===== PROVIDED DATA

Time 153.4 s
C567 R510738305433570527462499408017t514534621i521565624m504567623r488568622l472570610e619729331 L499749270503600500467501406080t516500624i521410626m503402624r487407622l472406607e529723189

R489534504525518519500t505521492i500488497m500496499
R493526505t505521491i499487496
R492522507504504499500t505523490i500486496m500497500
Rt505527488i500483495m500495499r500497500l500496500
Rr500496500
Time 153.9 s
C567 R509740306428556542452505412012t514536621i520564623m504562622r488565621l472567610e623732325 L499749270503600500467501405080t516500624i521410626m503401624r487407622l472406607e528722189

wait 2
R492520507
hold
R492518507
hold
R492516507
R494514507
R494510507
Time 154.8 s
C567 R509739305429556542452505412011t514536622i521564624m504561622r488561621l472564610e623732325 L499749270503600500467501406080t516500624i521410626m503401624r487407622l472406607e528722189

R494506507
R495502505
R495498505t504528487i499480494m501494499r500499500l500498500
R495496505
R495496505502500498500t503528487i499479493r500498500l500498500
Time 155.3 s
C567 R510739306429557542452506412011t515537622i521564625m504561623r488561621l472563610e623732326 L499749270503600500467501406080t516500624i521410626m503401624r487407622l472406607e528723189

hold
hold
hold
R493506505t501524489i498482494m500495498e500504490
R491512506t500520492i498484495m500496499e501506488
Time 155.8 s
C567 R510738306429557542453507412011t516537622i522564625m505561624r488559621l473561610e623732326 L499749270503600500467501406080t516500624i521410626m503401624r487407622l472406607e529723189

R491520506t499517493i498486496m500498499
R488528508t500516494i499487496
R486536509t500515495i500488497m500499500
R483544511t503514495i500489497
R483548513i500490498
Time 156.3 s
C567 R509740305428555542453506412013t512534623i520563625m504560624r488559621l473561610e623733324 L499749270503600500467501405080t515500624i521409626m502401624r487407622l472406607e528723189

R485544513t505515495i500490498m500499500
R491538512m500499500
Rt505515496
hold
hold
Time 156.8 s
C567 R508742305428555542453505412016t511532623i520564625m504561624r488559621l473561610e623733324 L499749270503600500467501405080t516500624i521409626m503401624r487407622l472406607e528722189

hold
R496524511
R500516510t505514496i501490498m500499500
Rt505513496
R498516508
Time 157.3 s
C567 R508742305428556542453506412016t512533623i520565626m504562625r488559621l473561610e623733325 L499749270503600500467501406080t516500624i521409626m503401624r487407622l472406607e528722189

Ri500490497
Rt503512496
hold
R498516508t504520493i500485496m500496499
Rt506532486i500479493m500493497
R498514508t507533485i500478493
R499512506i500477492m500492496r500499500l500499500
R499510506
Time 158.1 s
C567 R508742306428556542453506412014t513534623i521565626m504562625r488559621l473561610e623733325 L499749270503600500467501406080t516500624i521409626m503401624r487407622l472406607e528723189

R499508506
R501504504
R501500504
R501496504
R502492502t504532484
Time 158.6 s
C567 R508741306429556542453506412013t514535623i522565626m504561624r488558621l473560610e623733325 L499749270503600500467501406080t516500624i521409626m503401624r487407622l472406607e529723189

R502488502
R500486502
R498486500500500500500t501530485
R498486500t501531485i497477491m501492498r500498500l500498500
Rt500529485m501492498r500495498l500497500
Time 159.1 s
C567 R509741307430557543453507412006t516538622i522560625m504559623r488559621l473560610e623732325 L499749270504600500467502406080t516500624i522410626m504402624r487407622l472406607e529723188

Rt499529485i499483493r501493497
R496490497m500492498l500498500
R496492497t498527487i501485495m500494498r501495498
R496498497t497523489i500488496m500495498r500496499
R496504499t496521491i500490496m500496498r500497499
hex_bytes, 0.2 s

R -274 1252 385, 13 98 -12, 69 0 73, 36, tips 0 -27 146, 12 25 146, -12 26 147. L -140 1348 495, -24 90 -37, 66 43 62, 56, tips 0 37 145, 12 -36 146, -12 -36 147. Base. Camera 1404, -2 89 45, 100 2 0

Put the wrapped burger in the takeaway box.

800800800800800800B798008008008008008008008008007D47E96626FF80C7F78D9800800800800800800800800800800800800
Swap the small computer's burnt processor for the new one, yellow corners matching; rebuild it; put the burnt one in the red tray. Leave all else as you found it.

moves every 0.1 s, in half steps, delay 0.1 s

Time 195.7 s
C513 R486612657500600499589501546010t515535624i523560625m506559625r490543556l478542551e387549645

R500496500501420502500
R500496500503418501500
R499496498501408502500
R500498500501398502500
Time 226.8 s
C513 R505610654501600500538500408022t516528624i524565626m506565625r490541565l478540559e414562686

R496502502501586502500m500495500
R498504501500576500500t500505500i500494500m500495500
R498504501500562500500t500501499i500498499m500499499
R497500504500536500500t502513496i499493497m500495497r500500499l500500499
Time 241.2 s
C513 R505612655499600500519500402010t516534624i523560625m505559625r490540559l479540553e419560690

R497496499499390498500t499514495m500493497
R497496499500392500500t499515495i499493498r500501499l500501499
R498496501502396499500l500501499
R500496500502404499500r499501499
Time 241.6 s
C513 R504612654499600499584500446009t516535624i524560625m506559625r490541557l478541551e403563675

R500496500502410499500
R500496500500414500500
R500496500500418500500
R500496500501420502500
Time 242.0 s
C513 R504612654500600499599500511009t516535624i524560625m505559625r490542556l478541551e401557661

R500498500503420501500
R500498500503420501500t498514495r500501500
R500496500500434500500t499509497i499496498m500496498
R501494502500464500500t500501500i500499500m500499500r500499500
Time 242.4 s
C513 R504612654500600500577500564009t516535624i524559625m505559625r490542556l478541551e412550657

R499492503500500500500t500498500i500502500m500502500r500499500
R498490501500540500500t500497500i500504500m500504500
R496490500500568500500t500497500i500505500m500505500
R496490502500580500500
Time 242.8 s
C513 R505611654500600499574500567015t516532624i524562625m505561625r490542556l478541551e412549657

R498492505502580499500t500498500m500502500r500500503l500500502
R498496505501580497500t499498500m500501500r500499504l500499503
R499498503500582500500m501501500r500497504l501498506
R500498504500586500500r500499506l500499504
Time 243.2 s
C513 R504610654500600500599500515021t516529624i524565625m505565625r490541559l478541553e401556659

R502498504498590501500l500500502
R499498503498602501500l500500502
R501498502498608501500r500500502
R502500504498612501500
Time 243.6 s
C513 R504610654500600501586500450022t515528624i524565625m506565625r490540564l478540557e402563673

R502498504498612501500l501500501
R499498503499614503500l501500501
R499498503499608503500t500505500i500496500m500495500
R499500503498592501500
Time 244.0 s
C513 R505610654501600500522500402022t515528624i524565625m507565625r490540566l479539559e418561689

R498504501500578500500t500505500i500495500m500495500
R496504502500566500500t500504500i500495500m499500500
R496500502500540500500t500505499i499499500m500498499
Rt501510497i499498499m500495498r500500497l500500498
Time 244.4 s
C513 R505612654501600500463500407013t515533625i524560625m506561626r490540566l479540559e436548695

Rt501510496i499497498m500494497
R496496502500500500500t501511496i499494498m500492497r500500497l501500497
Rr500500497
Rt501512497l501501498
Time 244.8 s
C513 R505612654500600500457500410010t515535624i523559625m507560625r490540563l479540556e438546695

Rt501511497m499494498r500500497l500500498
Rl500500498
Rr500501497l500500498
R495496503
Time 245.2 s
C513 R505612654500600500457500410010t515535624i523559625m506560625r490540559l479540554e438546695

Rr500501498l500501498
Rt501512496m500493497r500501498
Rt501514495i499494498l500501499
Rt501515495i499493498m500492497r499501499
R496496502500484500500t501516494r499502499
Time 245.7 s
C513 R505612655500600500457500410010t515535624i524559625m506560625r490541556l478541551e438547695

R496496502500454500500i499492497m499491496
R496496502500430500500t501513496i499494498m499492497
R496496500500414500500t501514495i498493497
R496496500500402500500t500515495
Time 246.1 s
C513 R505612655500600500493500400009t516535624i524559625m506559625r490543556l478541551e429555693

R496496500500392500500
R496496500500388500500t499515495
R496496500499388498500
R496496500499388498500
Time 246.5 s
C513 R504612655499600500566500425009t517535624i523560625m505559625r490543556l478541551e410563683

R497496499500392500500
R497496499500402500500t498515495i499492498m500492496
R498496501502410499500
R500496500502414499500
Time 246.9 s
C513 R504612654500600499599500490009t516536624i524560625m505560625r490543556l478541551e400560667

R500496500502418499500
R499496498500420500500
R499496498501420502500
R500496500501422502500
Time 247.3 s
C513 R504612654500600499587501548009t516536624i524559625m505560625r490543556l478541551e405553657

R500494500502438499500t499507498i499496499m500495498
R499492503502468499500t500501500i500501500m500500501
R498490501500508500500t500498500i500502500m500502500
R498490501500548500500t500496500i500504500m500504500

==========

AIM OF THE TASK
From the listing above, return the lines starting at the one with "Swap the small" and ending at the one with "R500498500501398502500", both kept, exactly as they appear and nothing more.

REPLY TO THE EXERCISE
Swap the small computer's burnt processor for the new one, yellow corners matching; rebuild it; put the burnt one in the red tray. Leave all else as you found it.

moves every 0.1 s, in half steps, delay 0.1 s

Time 195.7 s
C513 R486612657500600499589501546010t515535624i523560625m506559625r490543556l478542551e387549645

R500496500501420502500
R500496500503418501500
R499496498501408502500
R500498500501398502500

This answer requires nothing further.